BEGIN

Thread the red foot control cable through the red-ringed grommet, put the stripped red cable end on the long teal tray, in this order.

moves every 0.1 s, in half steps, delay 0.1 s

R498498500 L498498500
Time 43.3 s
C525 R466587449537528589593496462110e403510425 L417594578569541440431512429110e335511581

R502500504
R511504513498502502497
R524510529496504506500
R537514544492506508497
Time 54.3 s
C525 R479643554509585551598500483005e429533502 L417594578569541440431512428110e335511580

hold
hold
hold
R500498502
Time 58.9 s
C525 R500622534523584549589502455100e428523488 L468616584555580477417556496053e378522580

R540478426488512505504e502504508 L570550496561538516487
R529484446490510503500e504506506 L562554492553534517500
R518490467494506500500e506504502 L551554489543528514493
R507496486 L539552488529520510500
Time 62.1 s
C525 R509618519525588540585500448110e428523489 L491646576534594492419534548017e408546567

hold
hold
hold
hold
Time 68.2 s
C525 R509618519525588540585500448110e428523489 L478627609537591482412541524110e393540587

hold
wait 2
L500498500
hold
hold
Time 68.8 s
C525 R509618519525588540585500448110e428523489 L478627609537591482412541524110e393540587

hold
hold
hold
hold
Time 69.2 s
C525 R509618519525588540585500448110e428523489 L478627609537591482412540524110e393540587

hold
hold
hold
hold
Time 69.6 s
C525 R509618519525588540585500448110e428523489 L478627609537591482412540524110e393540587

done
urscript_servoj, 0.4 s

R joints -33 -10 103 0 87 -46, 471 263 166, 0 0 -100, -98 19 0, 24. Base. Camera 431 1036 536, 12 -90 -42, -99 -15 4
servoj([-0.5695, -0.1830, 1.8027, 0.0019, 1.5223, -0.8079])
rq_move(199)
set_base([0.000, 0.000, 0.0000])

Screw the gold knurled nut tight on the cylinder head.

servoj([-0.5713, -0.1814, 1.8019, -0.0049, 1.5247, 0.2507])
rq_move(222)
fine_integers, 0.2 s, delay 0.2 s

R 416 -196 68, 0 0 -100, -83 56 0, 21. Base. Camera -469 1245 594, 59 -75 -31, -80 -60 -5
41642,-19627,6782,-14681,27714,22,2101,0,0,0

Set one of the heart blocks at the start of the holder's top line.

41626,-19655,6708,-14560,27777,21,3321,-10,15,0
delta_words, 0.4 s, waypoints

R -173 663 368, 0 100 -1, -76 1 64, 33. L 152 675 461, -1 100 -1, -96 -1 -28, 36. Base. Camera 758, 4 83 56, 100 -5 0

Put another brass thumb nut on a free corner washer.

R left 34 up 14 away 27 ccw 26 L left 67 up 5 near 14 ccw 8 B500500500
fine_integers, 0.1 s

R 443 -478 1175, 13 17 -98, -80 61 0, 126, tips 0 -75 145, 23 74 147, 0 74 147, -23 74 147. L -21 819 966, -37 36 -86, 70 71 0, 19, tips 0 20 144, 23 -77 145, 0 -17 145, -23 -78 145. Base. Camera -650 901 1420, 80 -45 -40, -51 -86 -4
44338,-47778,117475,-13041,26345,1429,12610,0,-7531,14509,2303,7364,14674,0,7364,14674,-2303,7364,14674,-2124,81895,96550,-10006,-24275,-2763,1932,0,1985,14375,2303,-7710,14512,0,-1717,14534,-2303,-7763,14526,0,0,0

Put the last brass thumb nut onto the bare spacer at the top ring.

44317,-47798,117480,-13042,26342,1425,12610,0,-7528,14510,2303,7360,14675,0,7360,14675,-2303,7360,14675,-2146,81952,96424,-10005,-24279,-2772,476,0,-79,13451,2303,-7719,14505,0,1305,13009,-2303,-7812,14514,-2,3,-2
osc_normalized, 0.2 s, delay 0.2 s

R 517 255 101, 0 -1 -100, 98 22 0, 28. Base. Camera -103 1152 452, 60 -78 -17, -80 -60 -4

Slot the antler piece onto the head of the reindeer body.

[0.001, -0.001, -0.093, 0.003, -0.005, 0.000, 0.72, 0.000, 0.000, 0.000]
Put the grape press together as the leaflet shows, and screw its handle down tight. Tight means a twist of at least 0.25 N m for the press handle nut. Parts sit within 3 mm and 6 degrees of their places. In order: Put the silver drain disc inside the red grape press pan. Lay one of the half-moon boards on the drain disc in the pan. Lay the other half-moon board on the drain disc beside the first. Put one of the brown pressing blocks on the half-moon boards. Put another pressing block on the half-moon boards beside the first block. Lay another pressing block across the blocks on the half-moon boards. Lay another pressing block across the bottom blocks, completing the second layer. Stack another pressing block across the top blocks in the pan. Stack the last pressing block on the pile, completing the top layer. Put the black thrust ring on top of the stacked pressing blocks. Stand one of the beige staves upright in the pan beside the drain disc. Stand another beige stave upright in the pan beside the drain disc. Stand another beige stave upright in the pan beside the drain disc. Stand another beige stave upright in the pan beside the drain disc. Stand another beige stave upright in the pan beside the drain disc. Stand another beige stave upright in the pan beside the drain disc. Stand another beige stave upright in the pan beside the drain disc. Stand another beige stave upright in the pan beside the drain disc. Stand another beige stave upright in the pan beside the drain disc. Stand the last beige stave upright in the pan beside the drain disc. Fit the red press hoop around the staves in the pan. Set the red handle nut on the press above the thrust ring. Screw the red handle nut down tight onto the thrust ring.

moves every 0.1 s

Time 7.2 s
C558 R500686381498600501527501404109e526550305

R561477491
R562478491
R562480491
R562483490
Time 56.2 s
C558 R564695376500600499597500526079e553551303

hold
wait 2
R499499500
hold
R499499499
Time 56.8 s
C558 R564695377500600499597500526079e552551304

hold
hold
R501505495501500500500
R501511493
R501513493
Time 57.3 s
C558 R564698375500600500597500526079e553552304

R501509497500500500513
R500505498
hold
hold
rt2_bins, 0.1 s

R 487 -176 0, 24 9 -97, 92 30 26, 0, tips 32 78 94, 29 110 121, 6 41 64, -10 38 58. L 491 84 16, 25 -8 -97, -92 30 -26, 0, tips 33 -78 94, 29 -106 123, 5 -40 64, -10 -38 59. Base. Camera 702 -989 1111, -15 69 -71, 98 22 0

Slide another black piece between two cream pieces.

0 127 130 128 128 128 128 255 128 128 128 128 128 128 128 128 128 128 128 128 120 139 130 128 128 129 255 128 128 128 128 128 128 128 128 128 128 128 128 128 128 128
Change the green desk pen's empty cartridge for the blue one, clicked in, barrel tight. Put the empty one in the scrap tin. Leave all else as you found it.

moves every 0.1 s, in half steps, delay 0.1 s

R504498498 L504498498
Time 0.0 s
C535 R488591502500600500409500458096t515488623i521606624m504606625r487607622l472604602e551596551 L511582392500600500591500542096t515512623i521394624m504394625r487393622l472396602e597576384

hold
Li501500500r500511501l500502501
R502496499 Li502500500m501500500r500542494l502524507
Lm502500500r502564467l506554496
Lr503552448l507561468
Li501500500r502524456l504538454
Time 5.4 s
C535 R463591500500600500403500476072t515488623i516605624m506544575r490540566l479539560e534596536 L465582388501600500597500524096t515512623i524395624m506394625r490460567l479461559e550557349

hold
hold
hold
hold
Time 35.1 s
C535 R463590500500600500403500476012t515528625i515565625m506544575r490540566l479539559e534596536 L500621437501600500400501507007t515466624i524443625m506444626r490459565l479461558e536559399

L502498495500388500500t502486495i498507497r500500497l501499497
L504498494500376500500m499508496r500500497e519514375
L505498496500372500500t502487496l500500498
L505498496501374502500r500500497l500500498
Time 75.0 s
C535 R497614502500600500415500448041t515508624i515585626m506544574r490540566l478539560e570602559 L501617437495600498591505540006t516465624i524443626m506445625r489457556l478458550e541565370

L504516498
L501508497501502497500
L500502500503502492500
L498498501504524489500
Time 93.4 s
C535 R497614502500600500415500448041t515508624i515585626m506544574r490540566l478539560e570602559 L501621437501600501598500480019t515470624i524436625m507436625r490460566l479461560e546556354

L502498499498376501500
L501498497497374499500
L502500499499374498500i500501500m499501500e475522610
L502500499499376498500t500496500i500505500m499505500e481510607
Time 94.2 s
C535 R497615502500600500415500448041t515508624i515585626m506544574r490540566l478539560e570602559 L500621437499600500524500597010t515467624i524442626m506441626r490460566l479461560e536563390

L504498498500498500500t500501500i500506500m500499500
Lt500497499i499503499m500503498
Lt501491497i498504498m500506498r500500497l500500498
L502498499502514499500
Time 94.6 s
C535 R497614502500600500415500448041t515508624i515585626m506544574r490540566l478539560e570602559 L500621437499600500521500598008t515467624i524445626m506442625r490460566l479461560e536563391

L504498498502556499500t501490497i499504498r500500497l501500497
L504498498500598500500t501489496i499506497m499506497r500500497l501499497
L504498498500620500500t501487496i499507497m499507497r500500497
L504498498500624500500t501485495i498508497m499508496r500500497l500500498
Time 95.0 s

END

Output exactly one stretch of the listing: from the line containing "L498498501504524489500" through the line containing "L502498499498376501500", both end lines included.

L498498501504524489500
Time 93.4 s
C535 R497614502500600500415500448041t515508624i515585626m506544574r490540566l478539560e570602559 L501621437501600501598500480019t515470624i524436625m507436625r490460566l479461560e546556354

L502498499498376501500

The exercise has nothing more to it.